Morbidly Beautiful

Your Home for Horror


A plot with potential is wasted by plodding drama in “Faceless”, but it is at least accented by some heavy blood and gore.

A doctor kidnaps women to fix his sister’s burned face. Let’s dig into 1988’s FACELESS, directed by Jesús Franco!

As I See It

I’m not sure I have ever come across as promising a plot as this with such a miserable end product.

The fact that director Jesús Franco had two swings at it is even more egregious. It’s ostensibly the same plot as his earlier film, The Awful Dr. Orloff, and yet he seems not to have fixed or cared to mend earlier mistakes.

What this film is good for are its highlight-worthy gore gags. A large drill through the head, an injection in the eye, acid to the face, and the most gruesome of all, the face transplant scene.

Is it worth watching for those bits alone? No, it’s not.

Hopefully, someone can make a supercut, and you can spend less than three minutes on the good and gory rather than sit through an hour and forty minutes of bland sludge.

The fact that the whole plot of the movie is to find a face for one person is rather bogus as well.

Maybe if there were some larger scheme, say a cadre of criminals who need new faces to run from the law or some syndicate like Parker in Richard Stark’s The Man With the Getaway Face, we could have some fun.

As it stands, we’re dealing with some poor writing and half-assed directing.

Famous Faces

Seventies TV star Telly Savalas (Terry) starred as the chrome-domed lollipop addict Kojak.

Caroline Munro (Barbara) has a long list of genre credits and can be considered an OG scream queen.
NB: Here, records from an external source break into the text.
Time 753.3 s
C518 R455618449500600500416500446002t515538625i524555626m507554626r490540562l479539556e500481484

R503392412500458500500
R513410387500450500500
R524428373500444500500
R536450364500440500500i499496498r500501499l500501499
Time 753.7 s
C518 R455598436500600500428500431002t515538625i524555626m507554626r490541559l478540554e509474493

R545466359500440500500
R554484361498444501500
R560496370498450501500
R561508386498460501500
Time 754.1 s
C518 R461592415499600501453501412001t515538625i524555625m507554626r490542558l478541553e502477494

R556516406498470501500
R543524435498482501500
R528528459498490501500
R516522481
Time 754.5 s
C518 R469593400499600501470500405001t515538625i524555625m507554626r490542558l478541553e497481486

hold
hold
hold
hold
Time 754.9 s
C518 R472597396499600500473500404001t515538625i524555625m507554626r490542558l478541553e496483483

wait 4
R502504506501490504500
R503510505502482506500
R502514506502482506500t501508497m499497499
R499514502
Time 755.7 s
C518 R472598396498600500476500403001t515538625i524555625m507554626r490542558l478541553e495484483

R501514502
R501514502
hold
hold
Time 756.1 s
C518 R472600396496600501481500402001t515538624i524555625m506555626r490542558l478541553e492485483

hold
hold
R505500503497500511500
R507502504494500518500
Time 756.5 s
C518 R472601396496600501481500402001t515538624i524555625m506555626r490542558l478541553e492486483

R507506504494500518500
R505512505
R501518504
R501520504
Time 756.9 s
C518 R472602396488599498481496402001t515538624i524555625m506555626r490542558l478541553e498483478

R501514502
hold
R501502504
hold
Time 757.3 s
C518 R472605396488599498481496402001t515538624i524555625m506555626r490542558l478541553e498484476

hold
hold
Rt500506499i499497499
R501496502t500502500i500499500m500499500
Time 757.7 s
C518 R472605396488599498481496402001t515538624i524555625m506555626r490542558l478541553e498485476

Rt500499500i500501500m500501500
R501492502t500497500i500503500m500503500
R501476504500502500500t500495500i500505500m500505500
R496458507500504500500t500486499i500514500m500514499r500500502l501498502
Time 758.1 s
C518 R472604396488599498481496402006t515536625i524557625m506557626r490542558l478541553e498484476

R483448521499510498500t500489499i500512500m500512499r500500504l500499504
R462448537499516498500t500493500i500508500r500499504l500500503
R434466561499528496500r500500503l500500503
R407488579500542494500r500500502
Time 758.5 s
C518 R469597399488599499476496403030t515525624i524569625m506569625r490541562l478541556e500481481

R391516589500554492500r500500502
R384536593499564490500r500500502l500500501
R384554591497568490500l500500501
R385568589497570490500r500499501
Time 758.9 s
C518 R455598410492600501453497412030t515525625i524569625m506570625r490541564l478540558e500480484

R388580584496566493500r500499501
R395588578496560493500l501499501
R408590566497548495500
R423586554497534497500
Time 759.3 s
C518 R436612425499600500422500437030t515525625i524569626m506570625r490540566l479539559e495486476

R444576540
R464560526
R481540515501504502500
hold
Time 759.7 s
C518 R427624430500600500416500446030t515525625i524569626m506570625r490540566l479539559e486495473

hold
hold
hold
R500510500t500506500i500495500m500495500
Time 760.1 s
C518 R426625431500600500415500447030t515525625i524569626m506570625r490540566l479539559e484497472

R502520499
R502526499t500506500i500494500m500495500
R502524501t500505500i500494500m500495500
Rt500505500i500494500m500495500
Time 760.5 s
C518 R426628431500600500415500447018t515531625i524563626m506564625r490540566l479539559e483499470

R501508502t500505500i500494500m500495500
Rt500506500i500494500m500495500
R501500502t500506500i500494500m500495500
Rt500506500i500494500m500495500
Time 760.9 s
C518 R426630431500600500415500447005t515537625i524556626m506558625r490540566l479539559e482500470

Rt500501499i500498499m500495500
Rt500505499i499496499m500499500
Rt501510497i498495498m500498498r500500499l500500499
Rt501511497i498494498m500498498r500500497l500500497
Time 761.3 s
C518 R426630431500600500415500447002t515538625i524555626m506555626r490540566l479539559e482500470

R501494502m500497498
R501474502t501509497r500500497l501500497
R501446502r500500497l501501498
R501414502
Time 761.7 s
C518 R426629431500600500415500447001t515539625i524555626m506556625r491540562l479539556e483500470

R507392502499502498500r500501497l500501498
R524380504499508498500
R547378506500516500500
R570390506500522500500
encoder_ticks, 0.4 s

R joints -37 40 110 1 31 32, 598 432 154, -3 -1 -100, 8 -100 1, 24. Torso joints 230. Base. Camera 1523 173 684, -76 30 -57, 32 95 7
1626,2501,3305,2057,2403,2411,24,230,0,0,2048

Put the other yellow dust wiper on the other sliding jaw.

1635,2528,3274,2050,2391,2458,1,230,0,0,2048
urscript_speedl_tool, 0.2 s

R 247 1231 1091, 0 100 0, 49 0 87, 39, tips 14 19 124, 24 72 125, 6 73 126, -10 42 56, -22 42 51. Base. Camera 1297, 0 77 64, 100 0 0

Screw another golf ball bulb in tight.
On her resume are The Abominable Dr. Phibes (as well as the sequel), Slaughter High, William Lustig’s cult hit Maniac and an appearance as a Bond girl alongside Roger Moore’s 007 in The Spy Who Loved Me.

Howard Vernon (Dr. Orloff) played the same character in that earlier Franco film, as well as Frog Man in the oddball dystopian french black comedy/horror Delicatessen.

Of Gratuitous Nature

There was plenty to imply a Nazi past to the procedures and techniques without bringing in an actual Nazi doctor, let alone the protege of the angel of death himself, Dr. Mengele. Too many logs on the fire, in my opinion. Not to mention all the sex slave scenes.


Caroline Munro is an iconic horror beauty. Enough said.

Ripe for a Remake

It is already a remake (of the 1960 French film Eyes Without A Face) — and a poor one at that. Yes, I am keen on the possibilities of the plot. But this one is better left on the cutting room floor.


No progeny to report.

Where to Watch

Severin Films released a 2-disc limited edition Blu-ray with a massive amount of extras.

Overall Rating (Out of 5 Butterflies): 1.1

The Daily Dig brings you hidden genre gems from the 1960s-90s you may have not yet discovered. You’ll get a brief rundown of everything you need to know, including where to watch each title for yourself. Come back each day, Mon-Fri, for new featured titles. CLICK HERE FOR A TIMELINE OF DAILY DIG COVERAGE.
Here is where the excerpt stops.